Carsten Herrmann-Pillath (born 24 February 1959 in Dessau, Bezirk Halle) is a German economist, sinologist, and philosopher of economics. He is the professor of Economics and Permanent Fellow at the Max Weber Centre for Advanced Cultural and Social Studies, Erfurt University, Germany.

==Career==
After education in economics and classical Chinese studies he received a PhD in economics at the University of Cologne, Germany (1978–1988). Between 1988 and 1992 he was researcher, China desk, at the Federal Institute of East European and International Studies, Cologne. In 1992 he was appointed professor in Chinese economic studies at the Gerhard Mercator University of Duisburg, Germany. Between 1996 and 2008 he was chair of Evolutionary and Institutional Economics and director of the Institute of Comparative Research into Culture and Economy at the Private University of Witten/Herdecke, Germany, where he also founded the Sino-German School of Governance (2005–2010). In 2008, he moved to Frankfurt School of Finance and Management and established the East West Centre for Business Studies and Cultural Science, combined with a Master Program in International Business, as a successor organization of the school. Between 2015 and 2016, he resumed a position as Professor of Economics and Evolutionary Sciences at Witten/Herdecke University. In May 2016, he was appointed Permanent Fellow at the Max Weber Centre. He is distinguished visiting professor at the Beijing Normal University, Cina.
Herrmann-Pillath is a leading representative of evolutionary economics and Chinese studies in Germany. His research aims at developing a cross-disciplinary theory of the economy which takes account of institutional and cultural embeddedness. Building on modern philosophical resources (ontology, philosophy of language), he approaches economics as a bridging science between the natural sciences and the humanities.

==Research==
Carsten Herrmann-Pillath contributed widely to the cross-disciplinary foundations of economics, with applications in empirical research and policy design, especially in research on the Chinese economy and international trade policy. His essential philosophical resources are Hegel and Peirce. In the field of evolutionary and ecological economics, he proposes a theory of economic growth that takes the concepts of energy and information as fundamental building blocks. This theory has been expanded to a theory of the technosphere as emergent level of Earth system evolution. He proposes a naturalistic theory of institutions, taking money as a central application, which combines modern neuroeconomics and behavioural economics with Masahiko Aoki's theory of institutions. His synthesis is grounded on a semiotic and evolutionary reformulation of neuroeconomics. His institutional theory focuses on the notion of ‘performativity’ and ties up with recent developments in sociology and philosophy (actor-network theory, science and technology studies). In the field of international economics, he proposes the new paradigm of ‘deliberative trade policy’, with applications on the WTO. His long-time research on China has been condensed in a cultural theory of the Chinese economy, that centres on the concept of ‘ritual’. Currently, he works on a ‘critical theory of the economy’.

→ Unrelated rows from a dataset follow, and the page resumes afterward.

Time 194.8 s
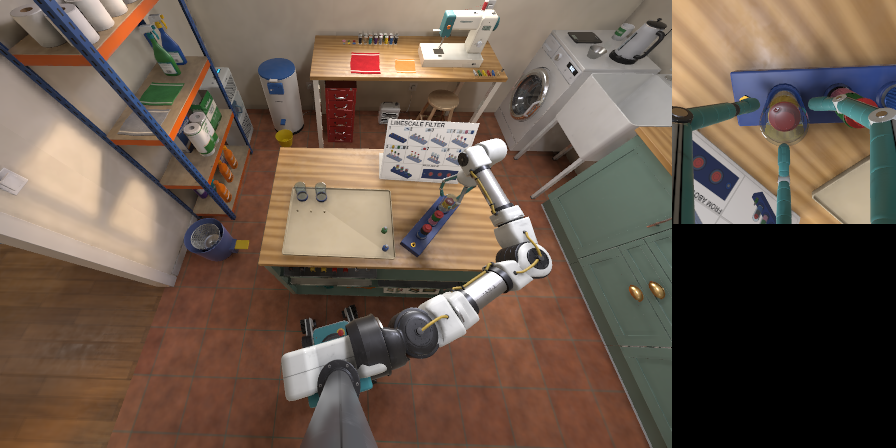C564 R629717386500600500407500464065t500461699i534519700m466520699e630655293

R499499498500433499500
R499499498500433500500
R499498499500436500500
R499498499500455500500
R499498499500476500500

His long-time research on China has been condensed in a cultural theory of the Chinese economy, that centres on the concept of ‘ritual’. In his recent work (together with Stephan Bannas) he has suggested the radical transformation of the modern capitalist economy, with key features such as geocentrism, definancialization, the abolition of all forms of limiting personal liability, and a new model of Universal Basic Income.

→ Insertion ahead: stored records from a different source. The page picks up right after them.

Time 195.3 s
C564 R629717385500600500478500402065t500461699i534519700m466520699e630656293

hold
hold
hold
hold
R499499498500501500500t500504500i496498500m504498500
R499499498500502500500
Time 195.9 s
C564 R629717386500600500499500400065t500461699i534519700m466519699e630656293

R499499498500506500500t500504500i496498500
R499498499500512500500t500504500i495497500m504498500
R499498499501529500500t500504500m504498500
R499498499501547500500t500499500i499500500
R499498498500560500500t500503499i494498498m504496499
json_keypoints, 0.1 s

His work has been synthesized in the textbook co-authored with Christian Hederer "A New Principles of Economics: The Science of Markets" (2023, Chinese translation 2024). He continues with paradigm-changing research on embodiment in economics (in collaboration with Frédéric Basso, LSE) and a new approach to ecosystem ownership.

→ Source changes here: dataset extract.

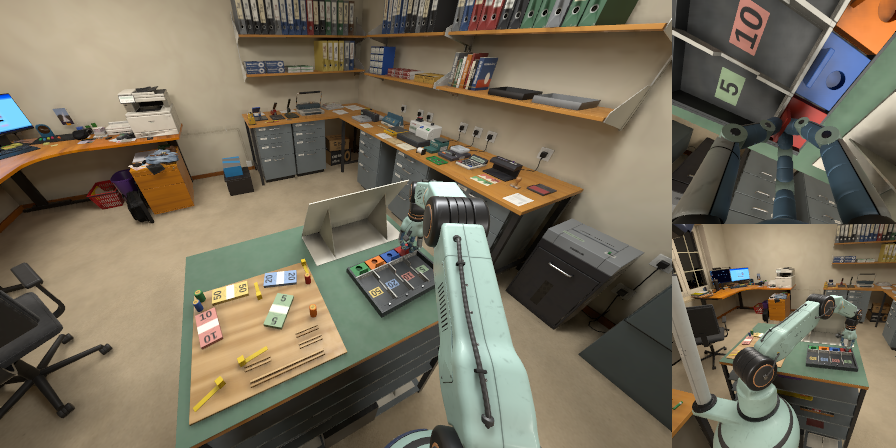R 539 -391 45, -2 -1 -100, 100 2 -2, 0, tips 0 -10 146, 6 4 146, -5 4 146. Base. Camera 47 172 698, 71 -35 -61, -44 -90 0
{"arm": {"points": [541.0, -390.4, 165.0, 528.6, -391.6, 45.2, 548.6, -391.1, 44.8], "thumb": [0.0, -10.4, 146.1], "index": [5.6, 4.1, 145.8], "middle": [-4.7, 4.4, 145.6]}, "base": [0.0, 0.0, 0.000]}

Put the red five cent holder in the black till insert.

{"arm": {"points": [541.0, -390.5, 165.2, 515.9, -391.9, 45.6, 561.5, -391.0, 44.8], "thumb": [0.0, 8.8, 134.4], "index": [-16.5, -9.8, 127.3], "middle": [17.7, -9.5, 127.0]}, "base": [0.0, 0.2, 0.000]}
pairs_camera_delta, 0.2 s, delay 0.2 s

This approach has been extended to a new theory of “having” and “havings” which takes the place of the established understanding of property and property rights.

==Important works==
===Books (selection)===
- Foundations of Economic Evolution. A Treatise on the Natural Philosophy of Economics. Edward Elgar, Cheltenham 2013, ISBN 978-1-84720-474-5
- with Ivan Boldyrev, Hegel, Institutions and Economics: Performing the Social, Routledge, Abingdon and New York 2014, ISBN 978-1-315-84866-2
- China's Economic Culture: The Ritual Order of State and Markets, Routledge, Abingdon and New York 2016, ISBN 978-1-315-88465-3
- Herrmann-Pillath, Carsten, Guo Man and Feng Xingyuan (2020): Ritual and Economy in Metropolitan China: A Global Social Science Approach, Routledge. ISBN 978-1-138-39197-0
- Carsten Herrmann-Pillath and Christian Hederer´(2023), A New Principles of Economics: The Science of Markets, Routledge, ISBN 978-0-367-55719-5
- Frédéric Basso and Carsten Herrmann-Pillath (2024), Embodiment, Political Economy and Human Flourishing: An Embodied Cognition Approach to Economic Life, Palgrave Macmillan, ISBN 978-3-031-54970-0
- Carsten Herrmann-Pillath (2024), Havings. Steps towards a New Economic Philosophy of Property and Beyond. Structural Change of Property, volume 7. Frankfurt: Campus Verlag, 2024. ISBN 9783593519760

===Academic articles (selection)===
- with Simo Sarkki, Timo Maran, Katriina Soini, Juha Hiedanpää, Nature-based solutions as more-than-human art: Co-evolutionary and co-creative design approaches, Nature-Based Solutions, Volume 4, 2023, 100081,
- With Guo Man, The Cultural Governance of Death in Shenzhen, The China Quarterly, Vol 254, June 2023, pp. 396 - 411
- The universal commons: An economic theory of ecosystem ownership, Ecological Economics, Volume 208, 107822, 2023.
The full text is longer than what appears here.